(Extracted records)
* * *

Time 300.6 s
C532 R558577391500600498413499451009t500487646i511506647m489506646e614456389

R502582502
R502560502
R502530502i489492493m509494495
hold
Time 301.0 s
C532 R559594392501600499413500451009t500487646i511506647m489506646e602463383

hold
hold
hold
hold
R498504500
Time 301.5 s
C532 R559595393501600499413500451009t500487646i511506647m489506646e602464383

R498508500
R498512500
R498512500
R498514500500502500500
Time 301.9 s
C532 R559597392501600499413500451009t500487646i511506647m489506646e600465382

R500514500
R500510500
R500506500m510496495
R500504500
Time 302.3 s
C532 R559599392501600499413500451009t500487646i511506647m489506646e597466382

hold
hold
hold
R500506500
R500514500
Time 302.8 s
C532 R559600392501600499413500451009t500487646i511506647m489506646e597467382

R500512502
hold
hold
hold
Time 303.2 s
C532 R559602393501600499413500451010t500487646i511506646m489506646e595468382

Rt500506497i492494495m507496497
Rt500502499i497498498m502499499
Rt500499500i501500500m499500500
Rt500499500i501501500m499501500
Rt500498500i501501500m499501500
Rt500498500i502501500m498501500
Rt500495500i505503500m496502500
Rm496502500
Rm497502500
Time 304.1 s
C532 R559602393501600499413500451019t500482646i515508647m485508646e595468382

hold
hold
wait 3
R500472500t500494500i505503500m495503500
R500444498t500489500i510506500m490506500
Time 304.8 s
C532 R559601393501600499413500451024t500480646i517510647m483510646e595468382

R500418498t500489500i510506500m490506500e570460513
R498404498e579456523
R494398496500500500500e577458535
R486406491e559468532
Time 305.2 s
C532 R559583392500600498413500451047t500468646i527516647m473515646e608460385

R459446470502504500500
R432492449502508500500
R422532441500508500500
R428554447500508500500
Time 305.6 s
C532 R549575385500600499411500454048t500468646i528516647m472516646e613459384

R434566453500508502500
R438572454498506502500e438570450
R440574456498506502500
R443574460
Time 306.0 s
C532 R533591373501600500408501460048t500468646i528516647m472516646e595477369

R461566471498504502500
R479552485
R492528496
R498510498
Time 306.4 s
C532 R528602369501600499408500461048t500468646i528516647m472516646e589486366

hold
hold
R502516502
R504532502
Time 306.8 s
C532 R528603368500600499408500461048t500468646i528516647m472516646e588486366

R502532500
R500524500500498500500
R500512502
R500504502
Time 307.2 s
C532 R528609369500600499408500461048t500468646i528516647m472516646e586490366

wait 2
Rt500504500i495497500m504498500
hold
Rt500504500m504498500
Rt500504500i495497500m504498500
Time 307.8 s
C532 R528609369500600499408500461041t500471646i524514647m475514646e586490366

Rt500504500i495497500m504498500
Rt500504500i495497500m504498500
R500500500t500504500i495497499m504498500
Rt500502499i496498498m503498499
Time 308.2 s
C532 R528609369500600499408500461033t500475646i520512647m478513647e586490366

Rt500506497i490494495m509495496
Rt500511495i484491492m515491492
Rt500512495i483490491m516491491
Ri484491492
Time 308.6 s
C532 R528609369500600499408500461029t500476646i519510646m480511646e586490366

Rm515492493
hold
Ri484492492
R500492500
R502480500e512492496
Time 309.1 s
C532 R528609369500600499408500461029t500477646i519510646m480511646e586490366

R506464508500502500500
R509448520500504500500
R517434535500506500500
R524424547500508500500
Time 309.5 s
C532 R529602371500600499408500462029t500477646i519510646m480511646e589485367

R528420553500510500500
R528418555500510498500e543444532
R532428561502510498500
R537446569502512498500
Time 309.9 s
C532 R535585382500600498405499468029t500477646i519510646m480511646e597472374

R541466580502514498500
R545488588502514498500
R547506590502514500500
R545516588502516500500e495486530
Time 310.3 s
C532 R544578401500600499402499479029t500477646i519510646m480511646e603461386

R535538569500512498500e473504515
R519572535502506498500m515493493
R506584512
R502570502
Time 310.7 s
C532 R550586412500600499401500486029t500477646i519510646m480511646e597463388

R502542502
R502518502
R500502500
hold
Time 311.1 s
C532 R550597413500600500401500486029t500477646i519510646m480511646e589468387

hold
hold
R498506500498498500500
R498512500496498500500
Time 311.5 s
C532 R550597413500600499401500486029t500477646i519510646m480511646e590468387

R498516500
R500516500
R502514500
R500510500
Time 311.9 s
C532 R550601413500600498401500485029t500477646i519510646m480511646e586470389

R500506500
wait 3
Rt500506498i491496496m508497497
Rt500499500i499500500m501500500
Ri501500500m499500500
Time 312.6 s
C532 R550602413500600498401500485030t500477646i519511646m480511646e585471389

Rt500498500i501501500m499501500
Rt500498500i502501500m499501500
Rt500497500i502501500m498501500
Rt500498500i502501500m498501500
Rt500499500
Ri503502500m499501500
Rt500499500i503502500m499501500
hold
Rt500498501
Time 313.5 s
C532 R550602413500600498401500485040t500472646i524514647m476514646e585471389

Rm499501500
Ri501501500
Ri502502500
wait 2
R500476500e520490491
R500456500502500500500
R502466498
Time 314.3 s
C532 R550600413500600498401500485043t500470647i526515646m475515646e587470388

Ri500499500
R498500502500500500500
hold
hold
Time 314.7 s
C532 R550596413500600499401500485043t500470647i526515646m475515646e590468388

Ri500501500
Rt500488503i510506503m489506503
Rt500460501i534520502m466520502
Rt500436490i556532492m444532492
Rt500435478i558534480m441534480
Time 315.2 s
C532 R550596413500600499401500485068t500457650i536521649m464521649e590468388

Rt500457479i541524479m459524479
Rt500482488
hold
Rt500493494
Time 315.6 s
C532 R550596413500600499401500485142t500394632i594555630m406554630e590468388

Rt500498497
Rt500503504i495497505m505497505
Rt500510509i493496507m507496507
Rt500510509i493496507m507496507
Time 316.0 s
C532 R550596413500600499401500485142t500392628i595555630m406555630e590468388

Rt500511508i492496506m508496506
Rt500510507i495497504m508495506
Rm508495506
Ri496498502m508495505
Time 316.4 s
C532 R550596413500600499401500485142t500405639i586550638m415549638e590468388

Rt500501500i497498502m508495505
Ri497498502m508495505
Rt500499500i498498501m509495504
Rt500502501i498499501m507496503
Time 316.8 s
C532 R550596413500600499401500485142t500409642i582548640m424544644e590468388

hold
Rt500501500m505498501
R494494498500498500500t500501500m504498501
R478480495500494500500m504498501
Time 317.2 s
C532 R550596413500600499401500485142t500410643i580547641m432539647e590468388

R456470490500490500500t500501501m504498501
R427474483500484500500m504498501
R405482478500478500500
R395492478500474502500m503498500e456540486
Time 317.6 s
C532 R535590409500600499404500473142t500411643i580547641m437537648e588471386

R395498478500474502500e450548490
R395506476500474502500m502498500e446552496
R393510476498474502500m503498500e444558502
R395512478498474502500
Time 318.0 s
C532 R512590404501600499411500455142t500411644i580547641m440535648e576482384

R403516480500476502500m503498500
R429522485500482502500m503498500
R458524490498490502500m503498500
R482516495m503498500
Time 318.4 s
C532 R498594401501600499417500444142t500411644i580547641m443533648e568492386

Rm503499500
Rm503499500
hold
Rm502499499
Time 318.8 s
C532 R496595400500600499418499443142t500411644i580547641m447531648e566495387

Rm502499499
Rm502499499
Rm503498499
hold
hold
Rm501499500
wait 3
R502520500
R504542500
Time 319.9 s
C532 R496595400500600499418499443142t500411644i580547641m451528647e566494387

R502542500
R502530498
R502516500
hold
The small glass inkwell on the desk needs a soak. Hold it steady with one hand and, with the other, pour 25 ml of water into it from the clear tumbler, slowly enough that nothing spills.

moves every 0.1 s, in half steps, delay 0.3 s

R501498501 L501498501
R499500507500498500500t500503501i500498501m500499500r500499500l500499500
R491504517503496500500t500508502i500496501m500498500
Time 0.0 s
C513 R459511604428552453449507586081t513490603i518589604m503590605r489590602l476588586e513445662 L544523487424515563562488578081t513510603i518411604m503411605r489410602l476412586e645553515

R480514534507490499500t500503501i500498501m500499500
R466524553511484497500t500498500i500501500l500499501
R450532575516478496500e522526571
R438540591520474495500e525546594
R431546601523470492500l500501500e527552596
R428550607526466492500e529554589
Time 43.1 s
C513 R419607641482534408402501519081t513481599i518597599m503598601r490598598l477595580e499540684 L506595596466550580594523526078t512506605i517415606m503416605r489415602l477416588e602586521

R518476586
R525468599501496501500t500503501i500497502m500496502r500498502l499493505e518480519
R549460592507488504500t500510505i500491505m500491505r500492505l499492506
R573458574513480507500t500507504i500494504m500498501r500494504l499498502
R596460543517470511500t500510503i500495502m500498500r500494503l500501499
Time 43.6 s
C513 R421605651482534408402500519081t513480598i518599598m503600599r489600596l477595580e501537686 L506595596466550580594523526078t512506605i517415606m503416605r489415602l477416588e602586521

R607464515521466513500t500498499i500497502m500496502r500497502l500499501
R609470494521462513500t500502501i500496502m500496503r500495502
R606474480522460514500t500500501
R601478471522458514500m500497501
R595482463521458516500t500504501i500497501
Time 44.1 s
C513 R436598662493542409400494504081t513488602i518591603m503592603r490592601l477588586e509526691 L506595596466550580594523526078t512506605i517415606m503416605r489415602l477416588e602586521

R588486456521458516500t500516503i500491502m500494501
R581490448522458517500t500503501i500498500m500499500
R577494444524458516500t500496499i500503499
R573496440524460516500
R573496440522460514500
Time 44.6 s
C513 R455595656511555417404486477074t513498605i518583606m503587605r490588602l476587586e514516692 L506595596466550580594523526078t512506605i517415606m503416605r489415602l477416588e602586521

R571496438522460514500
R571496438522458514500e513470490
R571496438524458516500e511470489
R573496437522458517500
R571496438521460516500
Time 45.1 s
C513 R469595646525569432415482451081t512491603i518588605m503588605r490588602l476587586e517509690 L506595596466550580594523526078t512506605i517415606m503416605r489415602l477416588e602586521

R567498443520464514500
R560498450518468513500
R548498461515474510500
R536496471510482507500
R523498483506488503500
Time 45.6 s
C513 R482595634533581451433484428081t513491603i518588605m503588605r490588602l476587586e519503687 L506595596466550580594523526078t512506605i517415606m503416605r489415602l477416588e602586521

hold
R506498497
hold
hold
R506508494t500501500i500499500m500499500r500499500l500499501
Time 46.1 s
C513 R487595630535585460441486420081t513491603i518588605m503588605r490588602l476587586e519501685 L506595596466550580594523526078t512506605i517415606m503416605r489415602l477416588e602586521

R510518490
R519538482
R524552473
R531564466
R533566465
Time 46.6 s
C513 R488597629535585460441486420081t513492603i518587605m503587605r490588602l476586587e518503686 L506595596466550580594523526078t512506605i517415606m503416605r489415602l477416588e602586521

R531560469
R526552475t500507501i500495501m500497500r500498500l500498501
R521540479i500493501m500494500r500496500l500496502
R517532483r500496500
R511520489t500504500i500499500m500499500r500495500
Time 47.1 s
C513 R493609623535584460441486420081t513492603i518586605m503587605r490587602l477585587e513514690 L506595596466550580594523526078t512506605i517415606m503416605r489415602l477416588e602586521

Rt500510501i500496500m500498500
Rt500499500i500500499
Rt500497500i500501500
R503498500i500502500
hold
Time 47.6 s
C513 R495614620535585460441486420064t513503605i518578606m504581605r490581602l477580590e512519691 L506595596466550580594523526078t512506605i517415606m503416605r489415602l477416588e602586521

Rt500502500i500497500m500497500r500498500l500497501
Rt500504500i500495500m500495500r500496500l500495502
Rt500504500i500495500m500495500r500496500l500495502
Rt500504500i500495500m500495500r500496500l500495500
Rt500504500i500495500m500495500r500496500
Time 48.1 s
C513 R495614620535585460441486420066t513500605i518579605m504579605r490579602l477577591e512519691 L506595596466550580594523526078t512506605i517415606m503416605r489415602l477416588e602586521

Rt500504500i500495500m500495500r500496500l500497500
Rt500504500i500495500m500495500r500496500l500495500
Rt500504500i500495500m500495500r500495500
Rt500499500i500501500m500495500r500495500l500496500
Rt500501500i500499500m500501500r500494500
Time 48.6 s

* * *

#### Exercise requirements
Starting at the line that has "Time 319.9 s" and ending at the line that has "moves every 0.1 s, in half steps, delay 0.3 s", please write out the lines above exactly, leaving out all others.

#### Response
Time 319.9 s
C532 R496595400500600499418499443142t500411644i580547641m451528647e566494387

R502542500
R502530498
R502516500
hold
The small glass inkwell on the desk needs a soak. Hold it steady with one hand and, with the other, pour 25 ml of water into it from the clear tumbler, slowly enough that nothing spills.

moves every 0.1 s, in half steps, delay 0.3 s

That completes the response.